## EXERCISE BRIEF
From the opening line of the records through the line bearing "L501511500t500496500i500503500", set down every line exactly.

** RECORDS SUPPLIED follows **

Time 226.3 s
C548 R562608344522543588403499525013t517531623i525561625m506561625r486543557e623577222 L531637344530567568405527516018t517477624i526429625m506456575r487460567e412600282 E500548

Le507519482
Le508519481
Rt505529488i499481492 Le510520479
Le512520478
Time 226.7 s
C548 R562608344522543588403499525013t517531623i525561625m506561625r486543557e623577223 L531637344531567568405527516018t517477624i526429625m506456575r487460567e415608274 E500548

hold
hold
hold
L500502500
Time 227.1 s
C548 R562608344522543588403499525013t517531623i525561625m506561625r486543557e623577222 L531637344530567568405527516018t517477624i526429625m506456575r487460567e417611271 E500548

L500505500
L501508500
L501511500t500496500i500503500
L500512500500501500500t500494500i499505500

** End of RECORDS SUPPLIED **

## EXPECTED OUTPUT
Time 226.3 s
C548 R562608344522543588403499525013t517531623i525561625m506561625r486543557e623577222 L531637344530567568405527516018t517477624i526429625m506456575r487460567e412600282 E500548

Le507519482
Le508519481
Rt505529488i499481492 Le510520479
Le512520478
Time 226.7 s
C548 R562608344522543588403499525013t517531623i525561625m506561625r486543557e623577223 L531637344531567568405527516018t517477624i526429625m506456575r487460567e415608274 E500548

hold
hold
hold
L500502500
Time 227.1 s
C548 R562608344522543588403499525013t517531623i525561625m506561625r486543557e623577222 L531637344530567568405527516018t517477624i526429625m506456575r487460567e417611271 E500548

L500505500
L501508500
L501511500t500496500i500503500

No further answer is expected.